Cryptococcus neoformans is known for its predilection to the CNS and about 70-90% of the patients present with subacute meningitis or meningoencephalitis . This patient however, did not show any central neurological signs and symptoms. Cryptococcal lymphadenitis is an uncommon form of extra pulmonary cryptococcosis in patients with AIDS [3-4]. Only few cases have been reported worldwide [5-6]and from India [3-4]. Cryptococcal lymphadenitis in the absence of AIDS is extremely rare. Such cases are initially suspected of a diagnosis of lymphoma or tuberculosis . This further necessitates the need of tissue diagnosis to ensure earliest appropriate treatment.
C. neoformans’ virulence is mediated predominantly by a polysaccharide capsule which provides a physical barrier that interferes with normal phagocytosis and clearance by the immune system. Usually the size of capsule is several times the size of the yeast cell. The capsule size and morphology has been seen to vary under different growth conditions. There have been reports of isolation of cryptococci having smaller capsules from patients with AIDS .

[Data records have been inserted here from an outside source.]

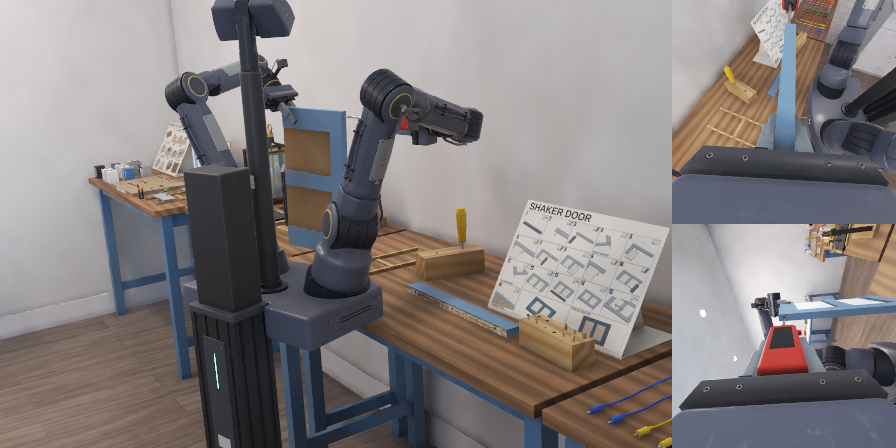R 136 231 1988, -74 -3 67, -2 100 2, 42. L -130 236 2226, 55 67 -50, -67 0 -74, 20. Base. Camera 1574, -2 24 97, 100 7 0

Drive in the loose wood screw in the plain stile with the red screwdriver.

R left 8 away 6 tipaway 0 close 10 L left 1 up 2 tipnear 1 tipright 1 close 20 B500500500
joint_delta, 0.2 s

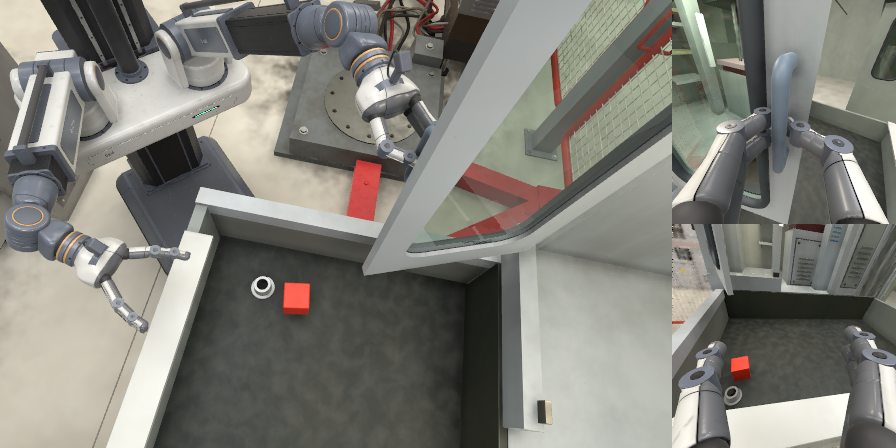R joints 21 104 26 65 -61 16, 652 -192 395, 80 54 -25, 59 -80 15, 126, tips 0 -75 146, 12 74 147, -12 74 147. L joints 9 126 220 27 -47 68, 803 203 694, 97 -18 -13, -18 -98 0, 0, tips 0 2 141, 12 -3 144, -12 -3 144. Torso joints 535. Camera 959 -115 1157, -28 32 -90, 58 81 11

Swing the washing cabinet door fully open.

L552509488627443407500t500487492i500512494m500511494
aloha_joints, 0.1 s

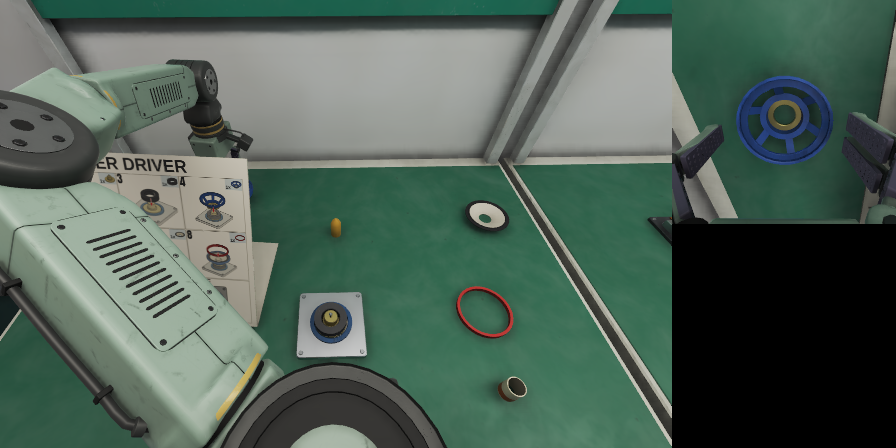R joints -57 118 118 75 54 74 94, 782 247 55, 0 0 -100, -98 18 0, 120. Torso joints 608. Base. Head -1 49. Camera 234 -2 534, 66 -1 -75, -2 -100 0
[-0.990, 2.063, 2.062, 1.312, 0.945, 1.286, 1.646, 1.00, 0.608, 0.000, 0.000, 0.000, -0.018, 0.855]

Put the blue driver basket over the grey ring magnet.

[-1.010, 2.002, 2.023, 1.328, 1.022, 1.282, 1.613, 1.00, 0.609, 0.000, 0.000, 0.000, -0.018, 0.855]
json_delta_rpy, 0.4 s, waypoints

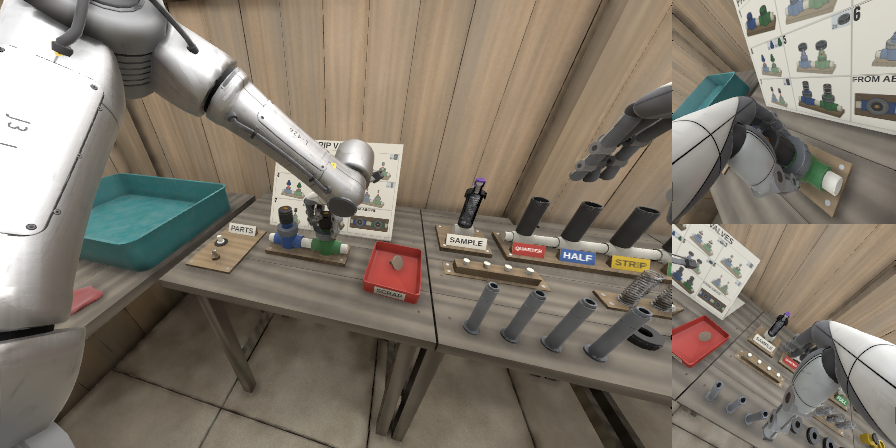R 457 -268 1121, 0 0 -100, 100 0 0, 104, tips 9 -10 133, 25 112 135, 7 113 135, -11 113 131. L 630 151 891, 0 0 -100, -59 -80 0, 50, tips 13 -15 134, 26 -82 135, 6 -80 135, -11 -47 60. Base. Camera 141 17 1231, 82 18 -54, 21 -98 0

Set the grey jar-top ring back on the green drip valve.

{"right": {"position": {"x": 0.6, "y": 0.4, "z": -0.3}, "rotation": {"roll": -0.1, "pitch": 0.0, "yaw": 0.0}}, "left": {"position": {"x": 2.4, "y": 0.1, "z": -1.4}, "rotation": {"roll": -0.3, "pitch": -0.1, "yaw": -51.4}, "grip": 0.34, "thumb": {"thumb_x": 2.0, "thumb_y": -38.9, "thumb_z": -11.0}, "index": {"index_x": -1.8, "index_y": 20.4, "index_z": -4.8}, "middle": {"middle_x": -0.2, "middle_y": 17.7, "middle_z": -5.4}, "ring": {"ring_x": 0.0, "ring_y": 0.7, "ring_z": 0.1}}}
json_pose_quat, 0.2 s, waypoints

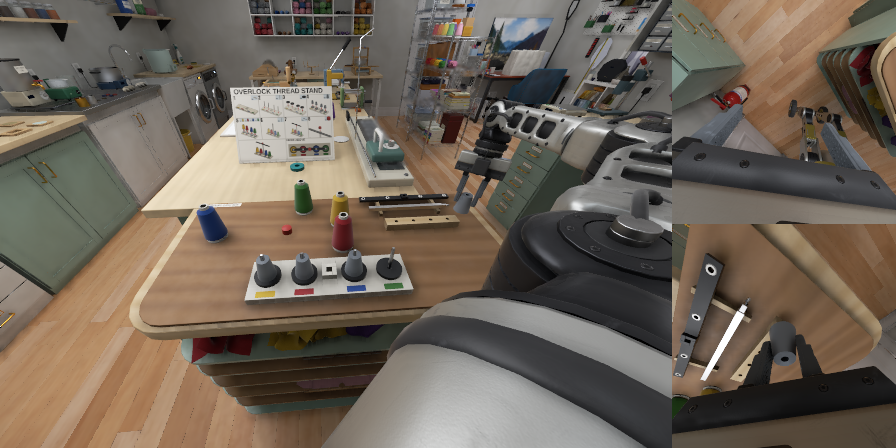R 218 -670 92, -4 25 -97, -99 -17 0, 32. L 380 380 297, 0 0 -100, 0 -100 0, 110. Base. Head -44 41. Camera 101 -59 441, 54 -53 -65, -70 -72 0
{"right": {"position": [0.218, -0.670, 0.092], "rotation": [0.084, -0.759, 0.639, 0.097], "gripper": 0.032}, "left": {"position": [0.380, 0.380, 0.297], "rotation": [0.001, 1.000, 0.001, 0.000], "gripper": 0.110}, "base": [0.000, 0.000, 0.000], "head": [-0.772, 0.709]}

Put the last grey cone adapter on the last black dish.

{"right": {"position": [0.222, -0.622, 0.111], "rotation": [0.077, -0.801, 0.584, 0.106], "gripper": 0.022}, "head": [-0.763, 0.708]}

Absence of pseudohyphae have been used to differentiate Cryptococcus species from yeasts like Candida. However, the presence of pseudohyphae, as demonstrated in our case, has been recently observed by other workers also. This is a rare case of involvement of the left supraclavicular lymph node in which Cryptococcus neoformans isolate showed atypical features like poorly developed capsule and the presence of yeast cells in chains similar to pseudohyphae.
Our diagnosis in this exceptional case helped the physicians to initiate prompt and specific treatment. This highlights the importance of culture and other microbiological techniques in such cases.